Fiona Bollag erwiderte, dass dies für sie keine Lösung sei. An Sabbat ist eine Live-Übertragung unmöglich, da während dieser Zeit keine elektrischen Geräte benutzt werden dürfen. Ebenso würde, eine*n Dolmetscher*in zu beschäftigen, gegen das Arbeitsverbot während Sabbat verstossen. «Unter jüdischen Menschen ist aber die Hilfsbereitschaft sehr wichtig», fügte sie hinzu.
Auf Saphir Ben Dakons Frage, was Religionsgemeinschaften sonst noch tun können, um Barrieren abzubauen, antwortete İpek Kurtuluş, dass das Minimum gemacht werden muss: «Zum Lesen von Türschildern finde ich eine Lösung. Eine Person mit einem Rollstuhl hingegen kann keine Treppe hochsteigen.» Sie betonte auch, wie wichtig die Sensibilisierung innerhalb der Religionsgemeinschaft ist. Oft werden Vorträge mit der Gemeinschaft online geteilt, erklärte İpek Kurtuluş, Informationen zu Barrierefreiheit könnten zum Beispiel dort angebracht werden.

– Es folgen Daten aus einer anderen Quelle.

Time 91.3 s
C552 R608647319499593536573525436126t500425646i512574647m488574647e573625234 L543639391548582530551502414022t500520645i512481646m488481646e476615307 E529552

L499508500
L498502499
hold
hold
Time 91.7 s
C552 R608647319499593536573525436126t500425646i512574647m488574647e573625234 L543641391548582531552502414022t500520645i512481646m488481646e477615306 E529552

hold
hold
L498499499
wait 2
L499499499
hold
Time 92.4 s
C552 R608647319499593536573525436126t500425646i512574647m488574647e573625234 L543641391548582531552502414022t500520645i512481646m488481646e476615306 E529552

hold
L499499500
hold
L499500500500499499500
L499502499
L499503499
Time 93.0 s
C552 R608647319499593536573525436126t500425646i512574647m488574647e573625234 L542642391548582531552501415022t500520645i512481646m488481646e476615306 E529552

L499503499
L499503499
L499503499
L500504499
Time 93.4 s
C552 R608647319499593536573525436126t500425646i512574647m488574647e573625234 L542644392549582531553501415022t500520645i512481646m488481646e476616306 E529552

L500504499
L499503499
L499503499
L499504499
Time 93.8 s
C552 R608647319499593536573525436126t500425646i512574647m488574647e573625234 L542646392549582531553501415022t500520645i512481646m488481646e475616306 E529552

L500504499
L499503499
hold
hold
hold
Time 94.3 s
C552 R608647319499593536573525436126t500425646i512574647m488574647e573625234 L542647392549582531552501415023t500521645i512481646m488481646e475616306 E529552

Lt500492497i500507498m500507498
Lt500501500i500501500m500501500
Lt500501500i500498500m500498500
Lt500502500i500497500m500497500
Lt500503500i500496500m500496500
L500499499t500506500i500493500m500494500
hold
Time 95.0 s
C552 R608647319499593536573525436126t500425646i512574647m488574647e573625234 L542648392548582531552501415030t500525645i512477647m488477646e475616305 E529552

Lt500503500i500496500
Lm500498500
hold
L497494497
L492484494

Schliesslich fragte Saphir Ben Dakon die Mitwirkenden, ob und wie der interreligiöse Dialog zur Förderung der Barrierefreiheit beitragen kann. Regula Eiberle antwortete: «Durch den Austausch können wir uns gegenseitig inspirieren und voneinander profitieren.» Für Mandali Bhadra Dasa ist klar: «Zusammen sind wir stärker.» İpek Kurtuluş pflichtete ihm bei. Sie findet es sehr wichtig, dass darüber gesprochen wird – auch innerhalb der eigenen Religionsgemeinschaft: «Wir müssen laut werden.»